Item response theory offers detailed information at the item level, making it a powerful technique for developing short-form scales.[15] The responses of participants to each item were used to estimate their location on a latent trait (i.e., the level of symptoms). This latent trait is estimated using the responses on all individual items, and not, as in the CTT, via the sum score of all items. Within the IRT, every single item is defined by a discrimination parameter (alpha) and one or more location parameters or threshold parameters. The threshold parameters indicate the location on the scale of the latent continuum where the item best discriminates among individuals. The discrimination parameter reflects the true difference in theta per item and is comparable to factor loading.
To determine the candidate items for the short-form of the scale, we selected the items with two of the highest discriminatory parameters, as given by the IRT analyses. As the UFS-QoL has five ordered response options (1 = “not at all,” 2 = “A little bit,” 3 = “Somewhat,” 4 = “A great deal,” 5 = “A very great deal”), we used the graded response model to estimate the item response parameters. In addition, we inspected the item information curves to select items that covered a similar range of latent traits as the full scale. Finally, we compared the effect sizes of inconsistent items to choose the final items.
Statistical analysis
Spearman's correlation coefficient was used to determine the strength of the UFS-QoL-11 correlation test with the parents’ UFS-QoL. To examine construct validity in the UFS-QoL-11, we employed principal axis factor analysis with orthogonal rotation, which was used in conjunction with orthogonal rotation to determine the final number of factors based on their eigenvalues, congruence, and clinical significance. Each dataset was first analyzed for normality using the Kaiser–Meyer–Olkin (KMO) measure and Bartlett test of sphericity. A KMO value > 0.5 indicated acceptable structural validity. Cronbach's α was used to determine the internal consistency of the UFS-QoL-11. Cronbach's α coefficient, which ranges from 0 to 1, was used to determine the degree to which items on the subscales measure were related to the same concepts. A larger value indicated a smaller measurement error, which indicated a higher level of reliability. Criterion validity was assessed using correlations between baseline scores on the UFS-QoL-11 and SF-36, which were designed to measure general health.

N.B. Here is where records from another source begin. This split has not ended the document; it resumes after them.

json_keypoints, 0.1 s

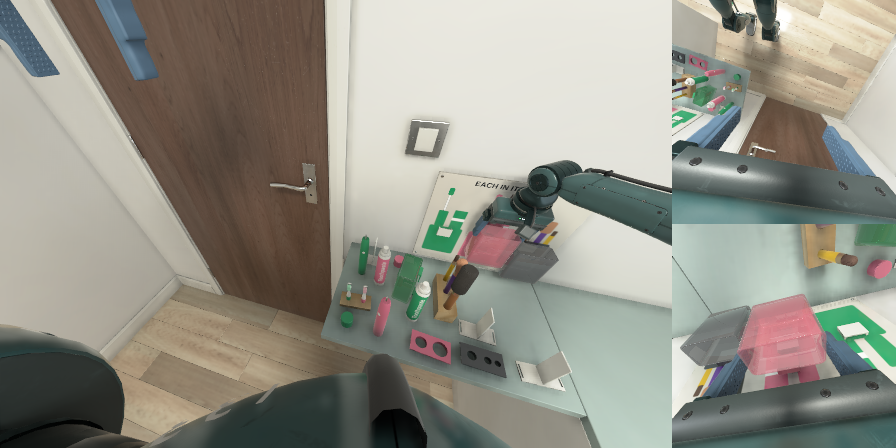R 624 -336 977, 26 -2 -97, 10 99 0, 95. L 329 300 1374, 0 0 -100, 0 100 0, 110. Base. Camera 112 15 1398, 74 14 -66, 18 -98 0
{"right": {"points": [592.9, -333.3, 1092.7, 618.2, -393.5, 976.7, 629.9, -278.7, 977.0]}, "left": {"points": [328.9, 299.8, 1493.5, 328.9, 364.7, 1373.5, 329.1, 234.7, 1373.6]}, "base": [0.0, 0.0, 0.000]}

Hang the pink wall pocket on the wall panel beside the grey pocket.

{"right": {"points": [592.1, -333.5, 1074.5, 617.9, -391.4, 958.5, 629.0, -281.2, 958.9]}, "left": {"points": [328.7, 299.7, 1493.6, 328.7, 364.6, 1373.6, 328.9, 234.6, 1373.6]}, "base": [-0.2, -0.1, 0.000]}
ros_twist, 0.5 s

We examined the evidence of known-group validity so that the UFS-QoL-11 could distinguish between clinically distinct groups by testing its ability to differentiate between patients based on health status (defined as SF-36-1). The ability to detect change was evaluated by comparing the 6-month pre-treatment and post-treatment scores to the 12-month scores at 6-month intervals. The effect size (change in mean score divided by baseline standard deviation)[25] and standardized response mean (change in mean score divided by change standard deviation) were computed. A value of 0.2 was considered to have a “small” effect, 0.5 a “moderate” one, and ≥ 0.8 a “large” effect.

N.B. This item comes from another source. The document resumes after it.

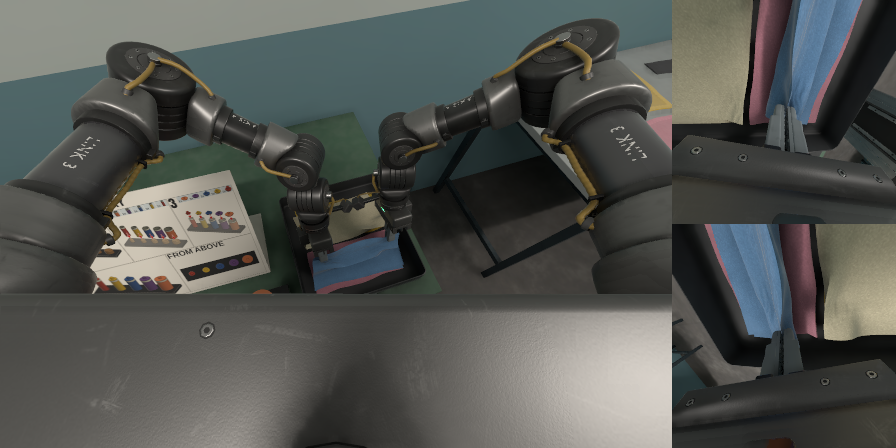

Descriptive analyses (means and standard deviations [SD]) were performed using sociodemographic and clinical characteristics. Means of differences, 95% confidence intervals (CI), and statistical significance (P < 0.05) were tested using independent sample t-tests. The questionnaires were scored according to developers' instructions. Version 9.1.3 of SAS was used to conduct the analyses. All statistical tests were predetermined, and no missing data imputations were performed. All statistical tests were conducted with a fixed type I error probability of 0.05 and a two-tailed design.[22]